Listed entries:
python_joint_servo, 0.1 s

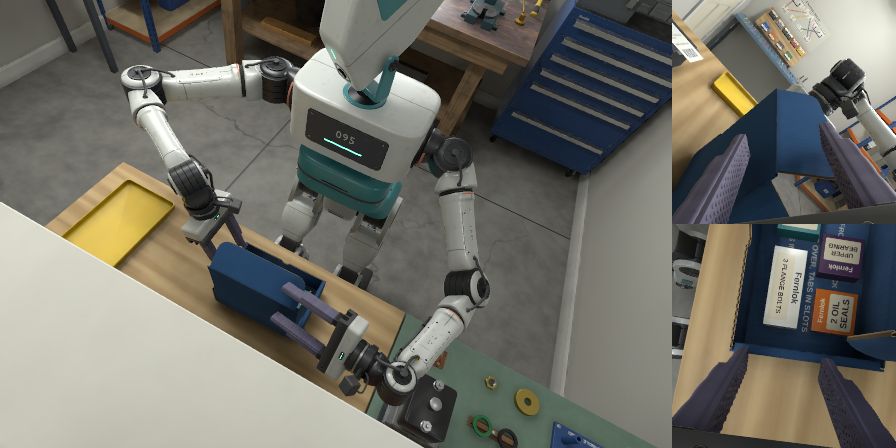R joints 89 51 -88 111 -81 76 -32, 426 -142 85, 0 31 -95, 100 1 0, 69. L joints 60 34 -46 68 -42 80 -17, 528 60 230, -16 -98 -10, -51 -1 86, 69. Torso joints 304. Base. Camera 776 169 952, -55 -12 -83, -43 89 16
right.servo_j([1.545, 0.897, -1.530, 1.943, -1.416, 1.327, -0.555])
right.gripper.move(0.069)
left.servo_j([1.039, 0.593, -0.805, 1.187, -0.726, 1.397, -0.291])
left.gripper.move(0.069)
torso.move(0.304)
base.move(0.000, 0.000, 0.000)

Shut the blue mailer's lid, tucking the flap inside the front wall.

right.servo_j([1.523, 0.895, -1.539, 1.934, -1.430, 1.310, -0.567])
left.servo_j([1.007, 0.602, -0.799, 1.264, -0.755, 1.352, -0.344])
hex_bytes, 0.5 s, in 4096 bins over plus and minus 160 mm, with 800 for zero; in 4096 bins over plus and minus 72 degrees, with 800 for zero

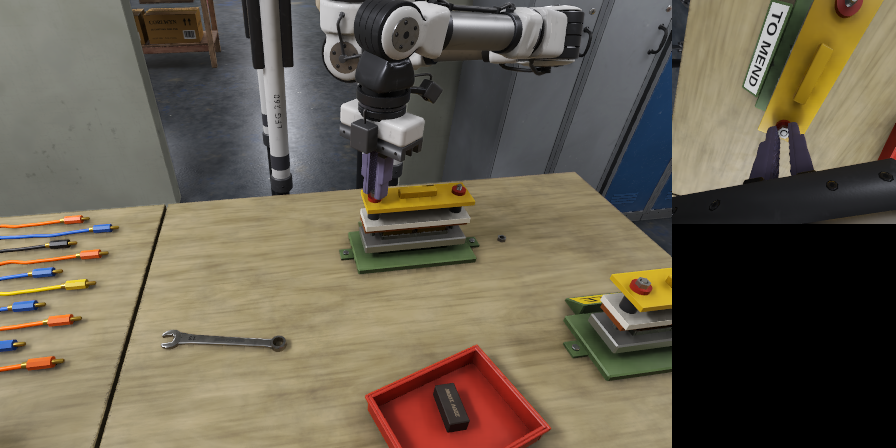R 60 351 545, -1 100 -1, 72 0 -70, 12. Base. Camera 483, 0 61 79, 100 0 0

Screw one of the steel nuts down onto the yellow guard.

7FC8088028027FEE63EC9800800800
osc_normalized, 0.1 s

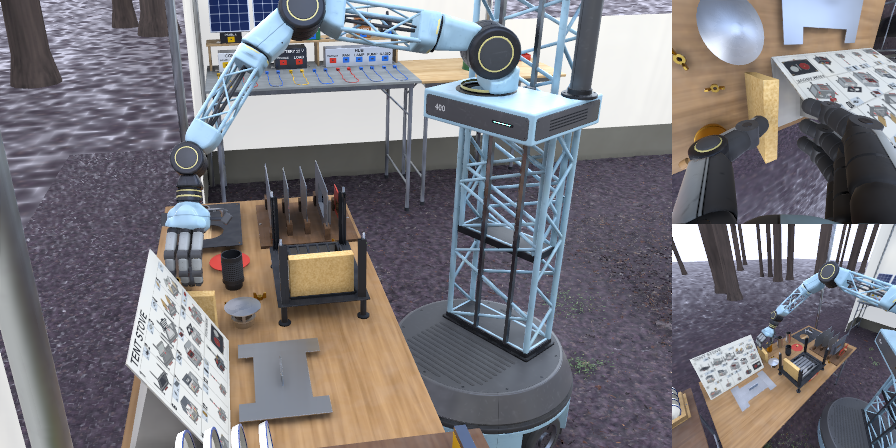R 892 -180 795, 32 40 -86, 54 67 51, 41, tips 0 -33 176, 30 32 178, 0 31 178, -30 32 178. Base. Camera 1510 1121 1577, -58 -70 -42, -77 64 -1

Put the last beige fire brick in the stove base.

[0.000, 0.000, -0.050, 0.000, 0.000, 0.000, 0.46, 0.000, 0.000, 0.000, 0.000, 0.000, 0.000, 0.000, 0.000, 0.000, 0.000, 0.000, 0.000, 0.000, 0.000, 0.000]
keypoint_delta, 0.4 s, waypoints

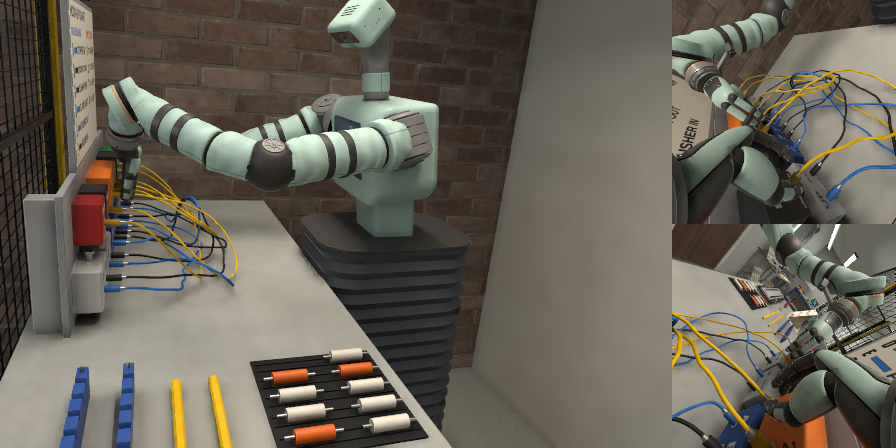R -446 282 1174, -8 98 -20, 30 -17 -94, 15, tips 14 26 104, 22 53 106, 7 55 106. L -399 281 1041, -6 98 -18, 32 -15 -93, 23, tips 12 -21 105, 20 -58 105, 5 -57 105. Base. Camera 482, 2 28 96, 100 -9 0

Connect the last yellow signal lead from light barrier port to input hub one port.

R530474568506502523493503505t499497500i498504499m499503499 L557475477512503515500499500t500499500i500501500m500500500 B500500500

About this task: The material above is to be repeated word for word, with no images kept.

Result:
python_joint_servo, 0.1 s

R joints 89 51 -88 111 -81 76 -32, 426 -142 85, 0 31 -95, 100 1 0, 69. L joints 60 34 -46 68 -42 80 -17, 528 60 230, -16 -98 -10, -51 -1 86, 69. Torso joints 304. Base. Camera 776 169 952, -55 -12 -83, -43 89 16
right.servo_j([1.545, 0.897, -1.530, 1.943, -1.416, 1.327, -0.555])
right.gripper.move(0.069)
left.servo_j([1.039, 0.593, -0.805, 1.187, -0.726, 1.397, -0.291])
left.gripper.move(0.069)
torso.move(0.304)
base.move(0.000, 0.000, 0.000)

Shut the blue mailer's lid, tucking the flap inside the front wall.

right.servo_j([1.523, 0.895, -1.539, 1.934, -1.430, 1.310, -0.567])
left.servo_j([1.007, 0.602, -0.799, 1.264, -0.755, 1.352, -0.344])
hex_bytes, 0.5 s, in 4096 bins over plus and minus 160 mm, with 800 for zero; in 4096 bins over plus and minus 72 degrees, with 800 for zero

R 60 351 545, -1 100 -1, 72 0 -70, 12. Base. Camera 483, 0 61 79, 100 0 0

Screw one of the steel nuts down onto the yellow guard.

7FC8088028027FEE63EC9800800800
osc_normalized, 0.1 s

R 892 -180 795, 32 40 -86, 54 67 51, 41, tips 0 -33 176, 30 32 178, 0 31 178, -30 32 178. Base. Camera 1510 1121 1577, -58 -70 -42, -77 64 -1

Put the last beige fire brick in the stove base.

[0.000, 0.000, -0.050, 0.000, 0.000, 0.000, 0.46, 0.000, 0.000, 0.000, 0.000, 0.000, 0.000, 0.000, 0.000, 0.000, 0.000, 0.000, 0.000, 0.000, 0.000, 0.000]
keypoint_delta, 0.4 s, waypoints

R -446 282 1174, -8 98 -20, 30 -17 -94, 15, tips 14 26 104, 22 53 106, 7 55 106. L -399 281 1041, -6 98 -18, 32 -15 -93, 23, tips 12 -21 105, 20 -58 105, 5 -57 105. Base. Camera 482, 2 28 96, 100 -9 0

Connect the last yellow signal lead from light barrier port to input hub one port.

R530474568506502523493503505t499497500i498504499m499503499 L557475477512503515500499500t500499500i500501500m500500500 B500500500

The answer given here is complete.